Иногда меня умилял мой пес, и я крепко обнимал его, а то подходил к шкафу и разглядывал старую куртку, что носил в коллеже, вспоминал день, когда впервые надел ее, места, где бывал в ней, и уходил в воспоминания. Были они нежными, грустными или радостными — не важно! Ведь самые печальные из них нам особенно дороги. Не потому ли, что в них заключена бесконечность? Мы готовы вечно вспоминать навсегда ушедшие в небытие мгновения, и готовы все будущее отдать за них.
Но эти воспоминания подобны редким светильникам в центре высокого темного зала. Они озаряют лишь то, что попало в круг света, а за его пределами сильнее сгущается черная тьма и тоскливые тени.
Прежде чем продолжать, я должен рассказать вам это:
Это случилось во время каникул, в каком именно году, уже не помню. Я проснулся в хорошем настроении и выглянул в окно. Близилось утро, луна была совсем прозрачной, серо-розовый туман мягко клубился меж холмов и таял в воздухе, запели петухи на заднем дворе. Я слышал, как за домом, по разбитой дороге, ведущей в поля, прогрохотала колесами телега, шли на сеновал работники. На изгороди искрилась роса, вставало солнце, пахло влажной травой.
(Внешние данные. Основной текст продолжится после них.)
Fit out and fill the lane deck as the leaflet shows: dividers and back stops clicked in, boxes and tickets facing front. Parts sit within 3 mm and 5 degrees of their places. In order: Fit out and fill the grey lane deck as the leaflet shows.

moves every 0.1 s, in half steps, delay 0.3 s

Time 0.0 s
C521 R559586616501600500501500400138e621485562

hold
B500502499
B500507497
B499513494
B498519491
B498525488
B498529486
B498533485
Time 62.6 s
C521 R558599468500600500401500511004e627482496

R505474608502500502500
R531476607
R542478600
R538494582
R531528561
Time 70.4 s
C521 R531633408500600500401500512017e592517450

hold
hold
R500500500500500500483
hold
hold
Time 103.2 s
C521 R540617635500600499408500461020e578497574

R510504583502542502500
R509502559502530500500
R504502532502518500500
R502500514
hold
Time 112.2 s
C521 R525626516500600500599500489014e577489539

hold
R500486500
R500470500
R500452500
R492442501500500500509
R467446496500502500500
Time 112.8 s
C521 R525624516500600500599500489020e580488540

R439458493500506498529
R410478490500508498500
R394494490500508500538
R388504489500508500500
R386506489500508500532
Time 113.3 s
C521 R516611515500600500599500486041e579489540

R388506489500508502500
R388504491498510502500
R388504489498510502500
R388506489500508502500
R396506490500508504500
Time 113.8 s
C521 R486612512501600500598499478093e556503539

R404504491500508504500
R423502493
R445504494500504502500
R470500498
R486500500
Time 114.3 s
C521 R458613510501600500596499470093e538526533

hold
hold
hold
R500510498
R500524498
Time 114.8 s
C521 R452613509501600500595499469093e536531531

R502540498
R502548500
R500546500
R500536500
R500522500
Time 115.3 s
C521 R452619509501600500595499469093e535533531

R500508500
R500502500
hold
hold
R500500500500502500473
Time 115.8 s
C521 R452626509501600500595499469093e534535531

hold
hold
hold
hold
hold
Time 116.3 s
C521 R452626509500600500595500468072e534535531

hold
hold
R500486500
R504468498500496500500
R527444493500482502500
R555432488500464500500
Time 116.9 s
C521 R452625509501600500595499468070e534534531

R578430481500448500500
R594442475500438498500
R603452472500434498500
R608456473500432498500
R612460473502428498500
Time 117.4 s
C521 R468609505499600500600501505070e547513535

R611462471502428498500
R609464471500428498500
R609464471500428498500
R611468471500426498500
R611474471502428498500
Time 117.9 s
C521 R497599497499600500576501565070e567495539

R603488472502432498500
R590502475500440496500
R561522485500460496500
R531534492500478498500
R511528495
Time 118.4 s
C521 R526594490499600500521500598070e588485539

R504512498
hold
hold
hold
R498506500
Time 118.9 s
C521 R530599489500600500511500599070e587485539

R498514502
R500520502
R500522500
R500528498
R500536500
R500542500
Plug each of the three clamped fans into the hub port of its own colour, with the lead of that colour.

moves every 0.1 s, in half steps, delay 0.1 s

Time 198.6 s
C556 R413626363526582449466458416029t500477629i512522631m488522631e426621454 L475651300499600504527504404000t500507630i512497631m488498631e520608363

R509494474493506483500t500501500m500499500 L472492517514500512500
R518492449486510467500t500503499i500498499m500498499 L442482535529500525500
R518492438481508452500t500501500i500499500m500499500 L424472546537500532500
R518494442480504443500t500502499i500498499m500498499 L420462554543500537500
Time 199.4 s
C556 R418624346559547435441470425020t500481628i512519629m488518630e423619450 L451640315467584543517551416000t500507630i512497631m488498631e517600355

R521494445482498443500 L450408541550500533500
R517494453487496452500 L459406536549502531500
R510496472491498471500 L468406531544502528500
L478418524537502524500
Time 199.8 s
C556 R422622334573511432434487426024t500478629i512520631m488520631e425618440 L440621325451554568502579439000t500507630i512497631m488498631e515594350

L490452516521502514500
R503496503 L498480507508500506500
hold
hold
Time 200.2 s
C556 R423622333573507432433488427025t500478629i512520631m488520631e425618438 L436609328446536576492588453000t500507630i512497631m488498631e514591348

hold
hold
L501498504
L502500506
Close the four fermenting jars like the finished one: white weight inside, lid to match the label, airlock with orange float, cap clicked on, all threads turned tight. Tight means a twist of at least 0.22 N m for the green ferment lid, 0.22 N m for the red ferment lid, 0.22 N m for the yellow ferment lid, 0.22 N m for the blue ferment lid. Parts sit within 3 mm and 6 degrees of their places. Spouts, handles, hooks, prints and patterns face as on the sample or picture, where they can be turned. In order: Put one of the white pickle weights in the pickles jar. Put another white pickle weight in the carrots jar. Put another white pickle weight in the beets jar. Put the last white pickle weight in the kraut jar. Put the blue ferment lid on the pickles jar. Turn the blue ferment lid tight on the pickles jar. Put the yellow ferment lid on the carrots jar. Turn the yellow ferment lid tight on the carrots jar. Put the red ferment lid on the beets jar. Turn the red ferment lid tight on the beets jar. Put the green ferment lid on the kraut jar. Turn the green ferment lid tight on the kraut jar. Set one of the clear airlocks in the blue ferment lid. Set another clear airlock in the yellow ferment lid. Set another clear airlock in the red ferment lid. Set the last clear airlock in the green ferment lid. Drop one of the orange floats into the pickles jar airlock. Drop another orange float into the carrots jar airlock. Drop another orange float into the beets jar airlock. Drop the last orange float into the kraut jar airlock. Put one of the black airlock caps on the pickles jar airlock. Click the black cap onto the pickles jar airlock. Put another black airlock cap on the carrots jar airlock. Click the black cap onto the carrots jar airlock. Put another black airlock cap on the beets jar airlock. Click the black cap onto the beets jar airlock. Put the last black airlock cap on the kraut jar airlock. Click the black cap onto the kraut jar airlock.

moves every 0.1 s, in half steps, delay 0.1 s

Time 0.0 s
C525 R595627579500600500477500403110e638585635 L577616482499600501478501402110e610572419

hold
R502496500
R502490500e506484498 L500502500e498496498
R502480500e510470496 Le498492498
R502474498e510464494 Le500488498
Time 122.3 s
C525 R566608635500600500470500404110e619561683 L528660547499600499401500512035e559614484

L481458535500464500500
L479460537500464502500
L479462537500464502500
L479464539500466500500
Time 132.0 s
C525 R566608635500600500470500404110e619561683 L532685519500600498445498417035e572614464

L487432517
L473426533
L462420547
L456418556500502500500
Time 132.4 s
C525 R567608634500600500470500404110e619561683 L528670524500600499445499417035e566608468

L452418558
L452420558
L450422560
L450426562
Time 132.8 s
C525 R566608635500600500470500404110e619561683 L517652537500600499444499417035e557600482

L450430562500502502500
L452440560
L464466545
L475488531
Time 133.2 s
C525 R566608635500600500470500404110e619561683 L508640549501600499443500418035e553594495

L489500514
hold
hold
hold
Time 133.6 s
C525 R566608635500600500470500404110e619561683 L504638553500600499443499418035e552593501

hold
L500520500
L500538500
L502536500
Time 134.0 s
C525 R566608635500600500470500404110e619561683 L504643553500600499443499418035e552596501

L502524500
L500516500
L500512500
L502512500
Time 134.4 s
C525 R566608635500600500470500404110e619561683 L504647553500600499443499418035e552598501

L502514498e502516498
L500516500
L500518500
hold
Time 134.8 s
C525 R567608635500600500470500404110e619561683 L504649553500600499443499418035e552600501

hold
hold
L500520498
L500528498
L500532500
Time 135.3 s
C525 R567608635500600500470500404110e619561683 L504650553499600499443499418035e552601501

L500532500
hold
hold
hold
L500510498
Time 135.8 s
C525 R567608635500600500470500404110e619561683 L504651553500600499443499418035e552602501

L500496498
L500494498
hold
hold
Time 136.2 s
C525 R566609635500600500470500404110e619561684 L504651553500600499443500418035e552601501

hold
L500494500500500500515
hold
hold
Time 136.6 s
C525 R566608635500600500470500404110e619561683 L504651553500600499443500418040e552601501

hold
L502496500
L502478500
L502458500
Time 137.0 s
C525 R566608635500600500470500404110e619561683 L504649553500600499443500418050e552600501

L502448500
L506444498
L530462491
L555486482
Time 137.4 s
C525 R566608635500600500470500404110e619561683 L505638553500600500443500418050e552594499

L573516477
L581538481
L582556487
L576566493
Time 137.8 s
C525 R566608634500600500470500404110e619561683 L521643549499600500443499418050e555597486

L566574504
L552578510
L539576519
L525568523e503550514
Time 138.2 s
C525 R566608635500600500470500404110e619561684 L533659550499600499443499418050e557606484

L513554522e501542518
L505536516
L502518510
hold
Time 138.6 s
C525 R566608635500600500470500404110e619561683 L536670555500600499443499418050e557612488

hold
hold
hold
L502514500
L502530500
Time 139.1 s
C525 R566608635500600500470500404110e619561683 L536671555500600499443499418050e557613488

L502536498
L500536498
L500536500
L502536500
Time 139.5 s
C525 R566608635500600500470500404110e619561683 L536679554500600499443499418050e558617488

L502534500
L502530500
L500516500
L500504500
Я вышел из дому и отправился в X… Пройти нужно было три лье, и я пустился в дорогу, один, без палки, без собаки. Сначала я шел по тропинке, что вилась среди хлебов, под яблонями, вдоль изгороди, беззаботно прислушивался к звукам моих шагов, их ритм убаюкивал мысли. Я шел свободно, молча, безмятежно. Становилось жарко. Время от времени я останавливался — кровь стучала в висках, в скошенной траве трещали кузнечики — и снова я шел вперед. Я миновал деревушку, где не встретил ни души. Во дворах стояла тишина, наверное, день был воскресный. На траве в тени деревьев лежали коровы, они лениво жевали и встряхивали ушами, отгоняя мух. Помню, что у дороги журчал по камешкам ручей, на обочине в глубоких колеях, усыпанных листвой, ползали зеленые ящерицы и мушки с золотистыми крыльями.
Потом я оказался на плато среди скошенных полей. Впереди раскинулось яркосинее море, потоки солнечных лучей переливались перламутром, волны искрились, между голубым небом и более темным морем пламенела полоска горизонта. Небесный купол поднимался над моей головой, своды его спускались к волнам, а волны поднимались к нему, словно замыкая невидимый бесконечный круг. Я растянулся на земле, глядел в небо и, забыв обо всем, любовался его красотой.
Это было пшеничное поле, я слышал, как рядом со мной вспархивали и опускались на комочки земли перепелки. Тихий шепот спокойного моря больше походил на вздохи, чем на говор. Казалось, даже солнце по-своему звучит. Все было пронизано его сиянием, лучи обжигали кожу, земля отдавала мне свое тепло, я тонул в потоке света, закрывал глаза и все равно видел его. Аромат волн смешивался с запахом водорослей и прибрежных трав. Порой казалось, что волны останавливались или тихо замирали на берегу, покрытом кружевной пеной, словно губы в беззвучном поцелуе. И в промежутке между двумя волнами, пока в молчании вздымался океан, слышалось пение перепелок, затем шум волны и снова голоса птиц.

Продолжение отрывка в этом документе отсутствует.